York explains why many conservatives think that Bush should have pardoned Libby altogether, but for the record, I think Bush did the right thing in commuting Libby's prison sentence rather than pardoning him. Libby was, after all, convicted by a jury of perjury. Nevertheless, the sentence was indeed excessive, given the nature and context of the offense, and Libby will still, despite the commutation, pay a steep price for his dissimulations.

At any rate, the President's stance on immigration was unnecessarily insulting to his Republican supporters who thought him to be flat wrong on the matter. It was another Harriet Miers moment and, coupled with his addiction to government spending and his inability to bring the Iraq war to a timely conclusion, a lot of his base is starting to shuffle away.

Here are three things he can do to start bringing them back: Show more visible and energetic leadership on the war in Iraq, get the border fence built, and pardon (or commute) the sentences of border agents Ignacio Ramos and Jose Compean. It is beyond comprehension that a President willing to grant a full pardon to millions of people who snuck into this country illegally has nevertheless failed to pardon two law enforcement officers who may have exercised poor judgment in shooting at a known drug smuggler.
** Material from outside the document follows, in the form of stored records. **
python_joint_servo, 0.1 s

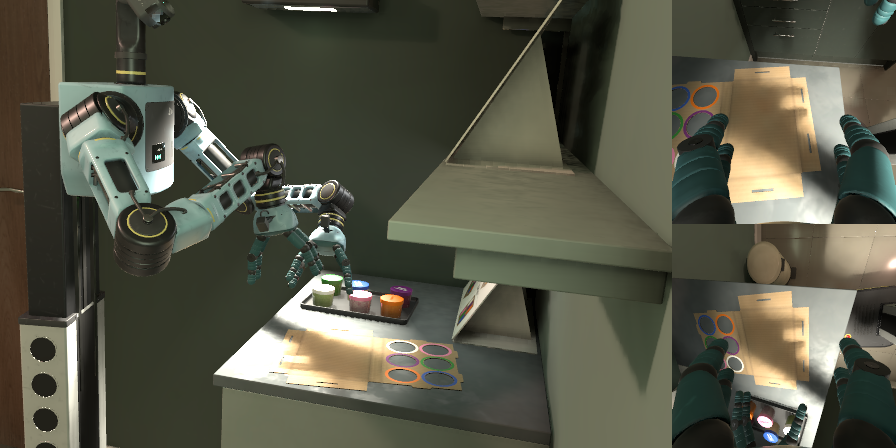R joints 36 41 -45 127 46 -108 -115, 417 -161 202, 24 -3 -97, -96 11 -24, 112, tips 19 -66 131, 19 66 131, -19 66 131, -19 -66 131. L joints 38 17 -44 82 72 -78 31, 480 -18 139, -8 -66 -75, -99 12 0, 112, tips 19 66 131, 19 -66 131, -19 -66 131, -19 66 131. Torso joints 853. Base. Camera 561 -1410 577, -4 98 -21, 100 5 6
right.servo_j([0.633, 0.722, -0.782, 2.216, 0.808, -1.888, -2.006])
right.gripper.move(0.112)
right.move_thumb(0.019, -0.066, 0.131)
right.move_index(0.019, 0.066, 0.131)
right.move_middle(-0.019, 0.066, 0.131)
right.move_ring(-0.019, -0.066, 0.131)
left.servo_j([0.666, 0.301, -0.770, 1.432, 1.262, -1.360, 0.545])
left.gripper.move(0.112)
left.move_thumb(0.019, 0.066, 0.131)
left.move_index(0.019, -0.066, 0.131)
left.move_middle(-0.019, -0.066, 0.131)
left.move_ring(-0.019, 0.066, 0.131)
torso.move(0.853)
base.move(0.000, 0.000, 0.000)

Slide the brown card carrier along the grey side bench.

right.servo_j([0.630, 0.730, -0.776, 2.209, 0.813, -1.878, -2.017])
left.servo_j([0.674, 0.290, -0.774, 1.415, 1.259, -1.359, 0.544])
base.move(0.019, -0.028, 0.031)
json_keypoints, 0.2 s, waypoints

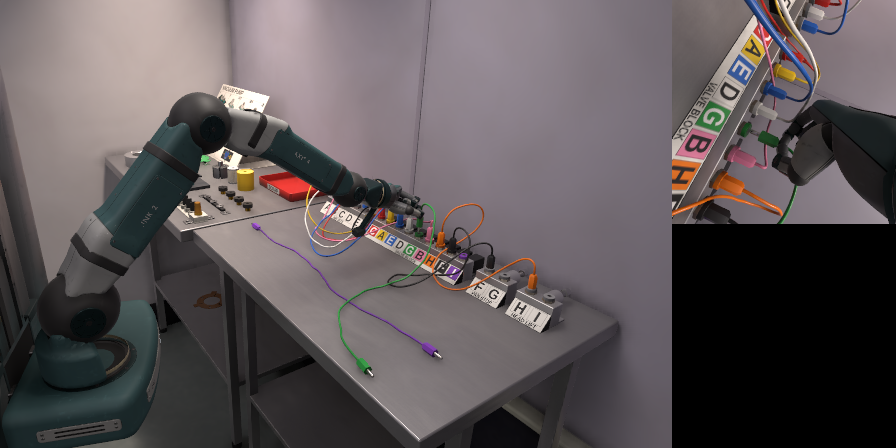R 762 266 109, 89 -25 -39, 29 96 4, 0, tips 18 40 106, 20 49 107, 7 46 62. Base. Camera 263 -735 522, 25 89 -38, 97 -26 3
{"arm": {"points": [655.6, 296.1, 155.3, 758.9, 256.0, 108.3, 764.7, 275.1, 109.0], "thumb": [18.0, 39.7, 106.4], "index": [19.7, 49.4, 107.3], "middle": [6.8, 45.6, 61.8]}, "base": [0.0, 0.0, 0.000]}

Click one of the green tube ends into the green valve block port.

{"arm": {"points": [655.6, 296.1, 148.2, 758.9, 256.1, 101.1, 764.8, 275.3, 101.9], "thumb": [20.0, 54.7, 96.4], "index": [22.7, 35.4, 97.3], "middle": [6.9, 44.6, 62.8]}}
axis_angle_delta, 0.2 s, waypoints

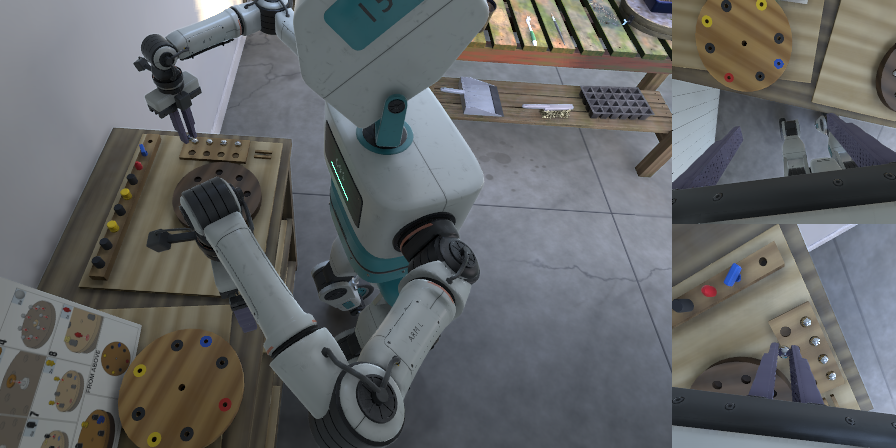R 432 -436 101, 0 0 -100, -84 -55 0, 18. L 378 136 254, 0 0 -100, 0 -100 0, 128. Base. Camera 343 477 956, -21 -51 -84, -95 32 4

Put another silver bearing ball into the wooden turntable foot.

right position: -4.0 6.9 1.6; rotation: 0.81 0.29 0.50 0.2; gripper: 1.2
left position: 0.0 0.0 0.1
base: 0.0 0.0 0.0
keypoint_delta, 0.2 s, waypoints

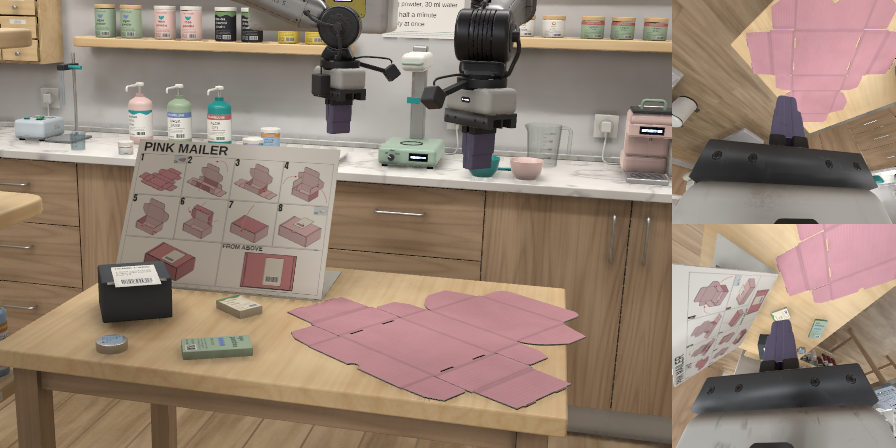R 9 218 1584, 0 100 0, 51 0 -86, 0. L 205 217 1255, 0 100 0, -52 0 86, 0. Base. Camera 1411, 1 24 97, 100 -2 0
What message does this send to Bush's base, to law enforcement, or indeed to the nation?

RLC

Evo-Psych

Evolutionary psychology is the name given to the discipline which used to be called sociobiology. In short, it asserts that all of our basic behaviors and drives are programmed by our genes which have evolved these characteristics in order to increase the likelihood that they would be perpetuated into future generations.

Richard Dawkins first gained fame for his book on this theory called The Selfish Gene. At any rate, Evo-Psych has led to an outpouring of explanations for human behavior, some of them interesting, some of them ridiculous, and most of them impossible to subject to empirical test. The only limit to Evo-Psych explanations is the imagination of the person doing the explaining.

A good example of this is an article by Alan S. Miller and Satoshi Kanazawa in Psychology Today magazine. The authors make a number of claims, some of which are simply wrong and many of which are ludicrous. An example of the former is the claim that:

Judeo-Christian traditions hold that monogamy is the only natural form of marriage.

This is not true. There's nothing in the Judeo-Christian tradition that suggests that monogamy is the only natural form of marriage. Monogamy is not enjoined upon Jews and Christians because it's natural or normal but rather because it is just. Polygynous societies tend to treat women as property, monogamous societies tend to treat them as equals. In polygynous societies a few men monopolize the majority of women, in monogamous societies each man and each woman have a chance to marry.

Despite its flaws, however, the article is an interesting read. Even more interesting, and certainly more amusing, is Fred Reed's blistering critique of it. Reed's essay can be found here and the link to the article is at the bottom of his post.